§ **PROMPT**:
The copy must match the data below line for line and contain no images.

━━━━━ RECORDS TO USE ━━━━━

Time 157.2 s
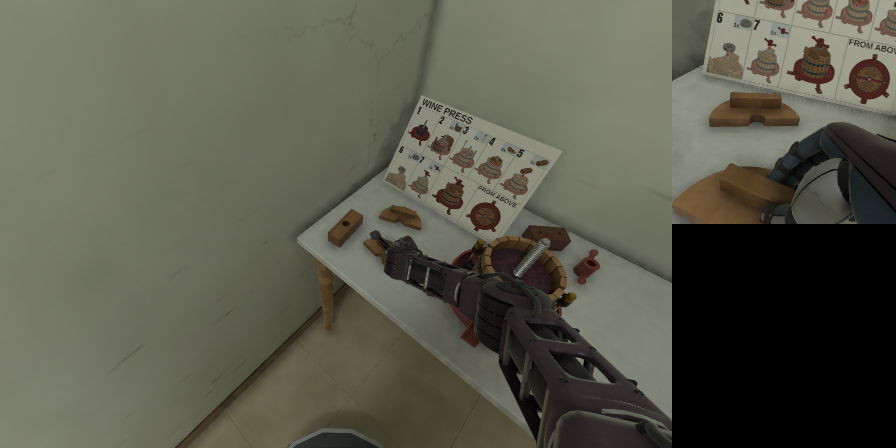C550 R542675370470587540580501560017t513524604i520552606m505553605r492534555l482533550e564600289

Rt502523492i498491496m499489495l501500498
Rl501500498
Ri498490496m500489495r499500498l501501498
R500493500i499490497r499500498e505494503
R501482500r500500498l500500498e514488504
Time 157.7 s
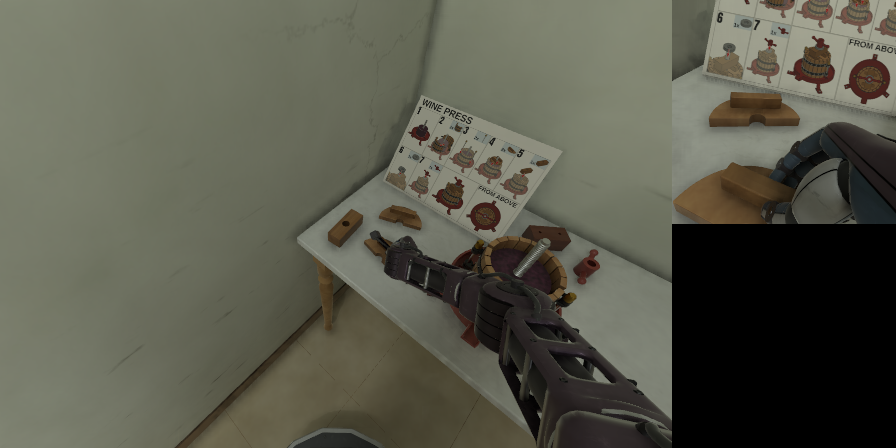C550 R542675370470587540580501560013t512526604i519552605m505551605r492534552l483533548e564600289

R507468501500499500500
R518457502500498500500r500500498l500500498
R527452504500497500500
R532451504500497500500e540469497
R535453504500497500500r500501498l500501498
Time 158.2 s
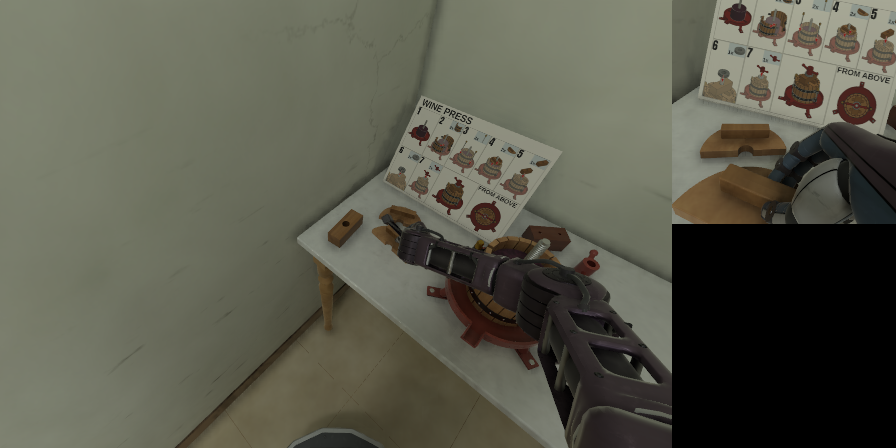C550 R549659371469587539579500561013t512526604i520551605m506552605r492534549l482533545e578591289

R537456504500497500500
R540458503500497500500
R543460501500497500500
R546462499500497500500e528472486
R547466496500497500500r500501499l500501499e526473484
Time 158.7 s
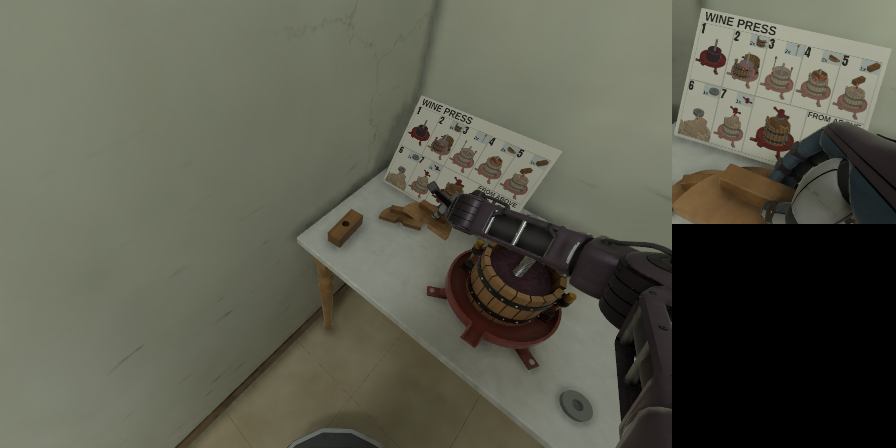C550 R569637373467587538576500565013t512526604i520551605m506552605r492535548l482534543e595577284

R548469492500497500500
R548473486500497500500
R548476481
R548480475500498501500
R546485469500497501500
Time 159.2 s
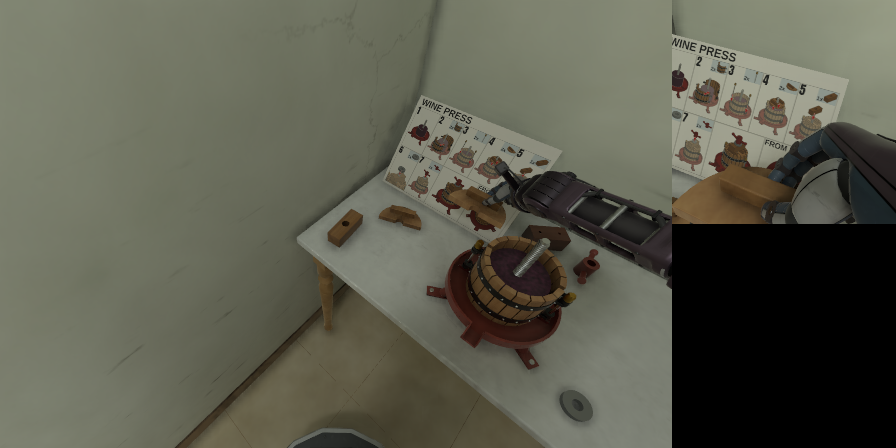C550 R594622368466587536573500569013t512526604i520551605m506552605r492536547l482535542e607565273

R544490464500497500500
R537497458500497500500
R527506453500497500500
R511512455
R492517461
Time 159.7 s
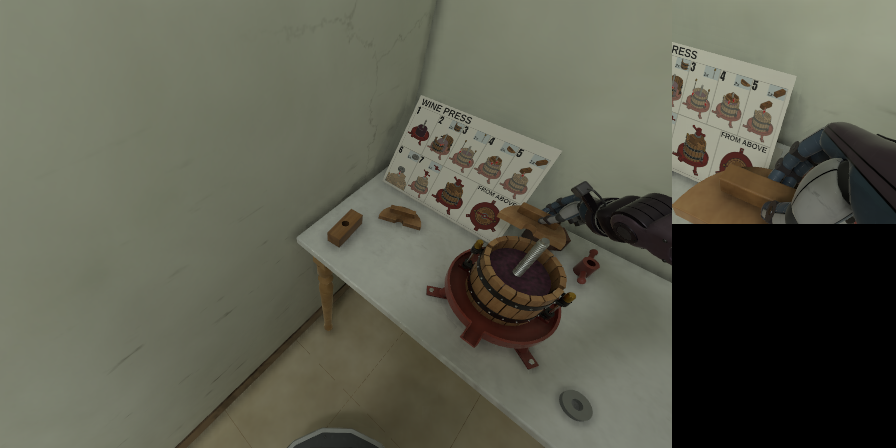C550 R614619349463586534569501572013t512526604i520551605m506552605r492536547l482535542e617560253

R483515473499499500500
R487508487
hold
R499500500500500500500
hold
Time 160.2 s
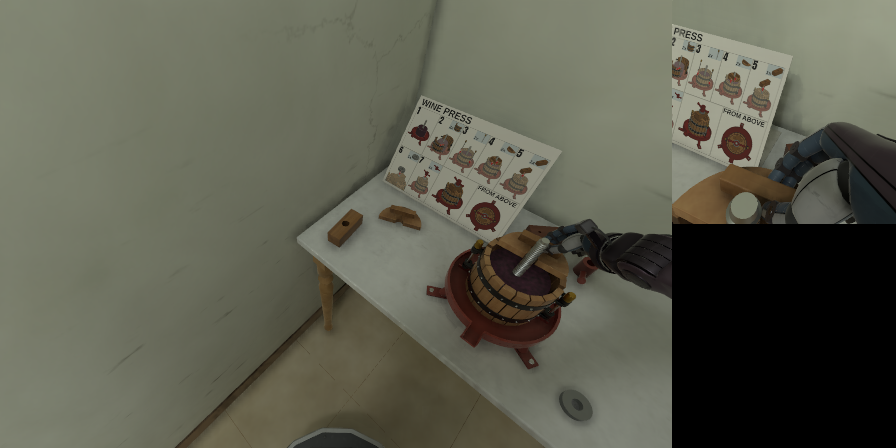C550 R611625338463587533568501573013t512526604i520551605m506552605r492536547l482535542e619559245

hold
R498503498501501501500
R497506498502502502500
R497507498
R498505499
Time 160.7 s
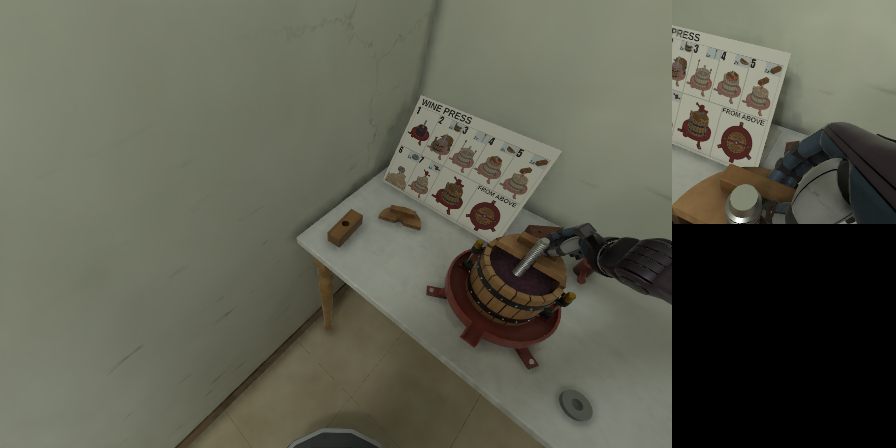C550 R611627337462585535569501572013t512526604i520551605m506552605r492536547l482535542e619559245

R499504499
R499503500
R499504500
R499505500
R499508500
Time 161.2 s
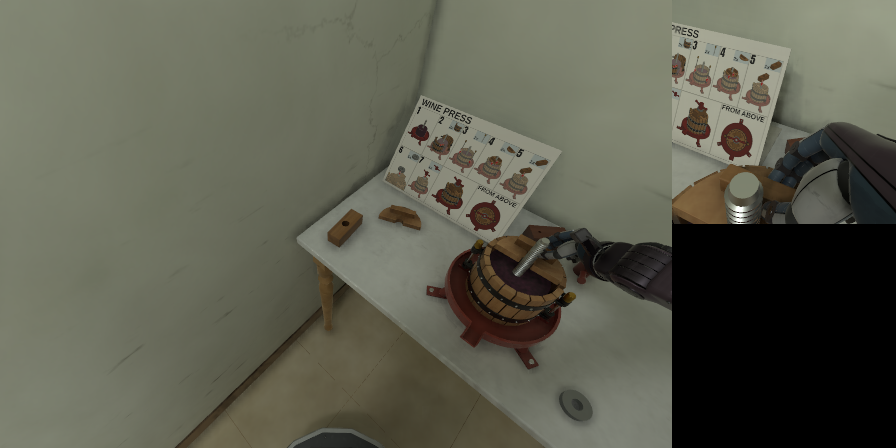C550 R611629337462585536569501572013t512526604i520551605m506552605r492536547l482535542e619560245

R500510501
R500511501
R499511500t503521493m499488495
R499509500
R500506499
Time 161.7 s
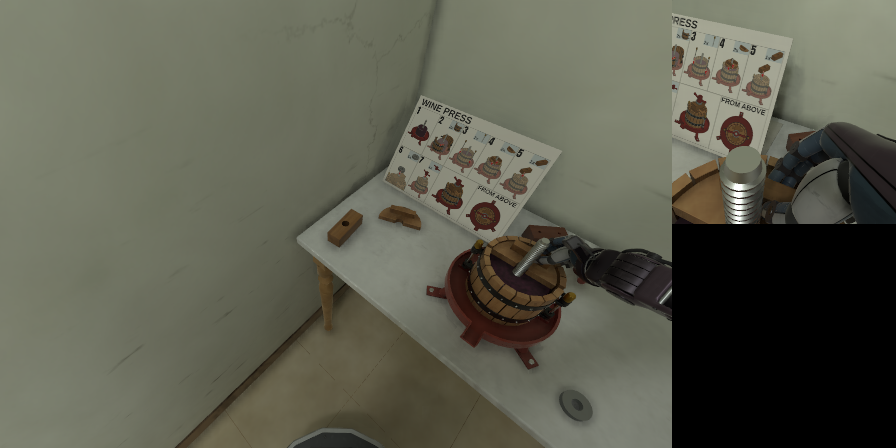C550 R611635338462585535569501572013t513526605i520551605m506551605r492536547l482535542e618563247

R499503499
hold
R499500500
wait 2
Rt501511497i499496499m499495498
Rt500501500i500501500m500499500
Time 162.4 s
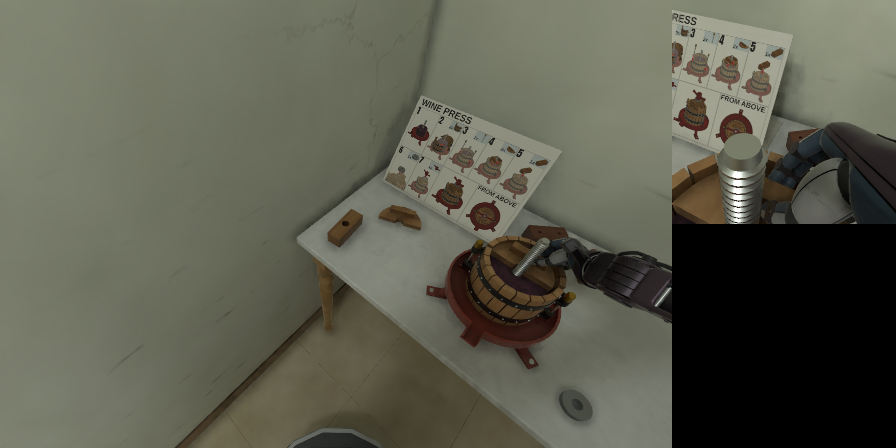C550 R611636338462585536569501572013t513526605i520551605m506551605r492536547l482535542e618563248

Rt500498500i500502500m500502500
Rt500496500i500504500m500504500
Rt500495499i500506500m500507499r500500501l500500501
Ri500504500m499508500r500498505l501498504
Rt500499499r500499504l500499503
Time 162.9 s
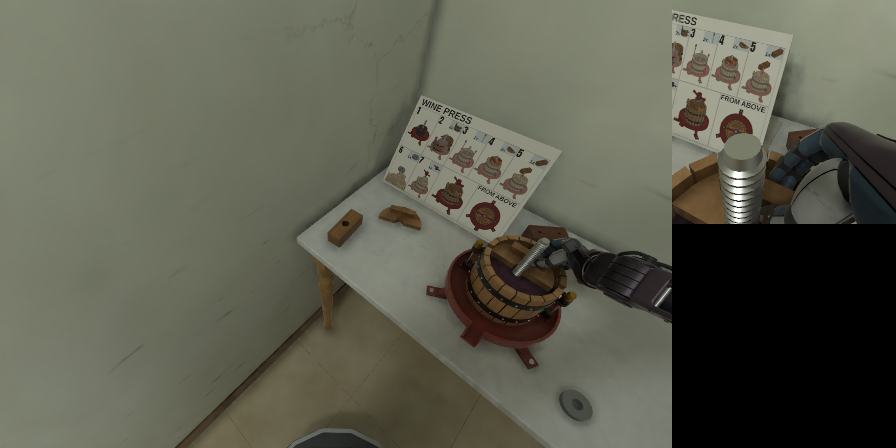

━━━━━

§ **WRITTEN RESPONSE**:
Time 157.2 s
C550 R542675370470587540580501560017t513524604i520552606m505553605r492534555l482533550e564600289

Rt502523492i498491496m499489495l501500498
Rl501500498
Ri498490496m500489495r499500498l501501498
R500493500i499490497r499500498e505494503
R501482500r500500498l500500498e514488504
Time 157.7 s
C550 R542675370470587540580501560013t512526604i519552605m505551605r492534552l483533548e564600289

R507468501500499500500
R518457502500498500500r500500498l500500498
R527452504500497500500
R532451504500497500500e540469497
R535453504500497500500r500501498l500501498
Time 158.2 s
C550 R549659371469587539579500561013t512526604i520551605m506552605r492534549l482533545e578591289

R537456504500497500500
R540458503500497500500
R543460501500497500500
R546462499500497500500e528472486
R547466496500497500500r500501499l500501499e526473484
Time 158.7 s
C550 R569637373467587538576500565013t512526604i520551605m506552605r492535548l482534543e595577284

R548469492500497500500
R548473486500497500500
R548476481
R548480475500498501500
R546485469500497501500
Time 159.2 s
C550 R594622368466587536573500569013t512526604i520551605m506552605r492536547l482535542e607565273

R544490464500497500500
R537497458500497500500
R527506453500497500500
R511512455
R492517461
Time 159.7 s
C550 R614619349463586534569501572013t512526604i520551605m506552605r492536547l482535542e617560253

R483515473499499500500
R487508487
hold
R499500500500500500500
hold
Time 160.2 s
C550 R611625338463587533568501573013t512526604i520551605m506552605r492536547l482535542e619559245

hold
R498503498501501501500
R497506498502502502500
R497507498
R498505499
Time 160.7 s
C550 R611627337462585535569501572013t512526604i520551605m506552605r492536547l482535542e619559245

R499504499
R499503500
R499504500
R499505500
R499508500
Time 161.2 s
C550 R611629337462585536569501572013t512526604i520551605m506552605r492536547l482535542e619560245

R500510501
R500511501
R499511500t503521493m499488495
R499509500
R500506499
Time 161.7 s
C550 R611635338462585535569501572013t513526605i520551605m506551605r492536547l482535542e618563247

R499503499
hold
R499500500
wait 2
Rt501511497i499496499m499495498
Rt500501500i500501500m500499500
Time 162.4 s
C550 R611636338462585536569501572013t513526605i520551605m506551605r492536547l482535542e618563248

Rt500498500i500502500m500502500
Rt500496500i500504500m500504500
Rt500495499i500506500m500507499r500500501l500500501
Ri500504500m499508500r500498505l501498504
Rt500499499r500499504l500499503
Time 162.9 s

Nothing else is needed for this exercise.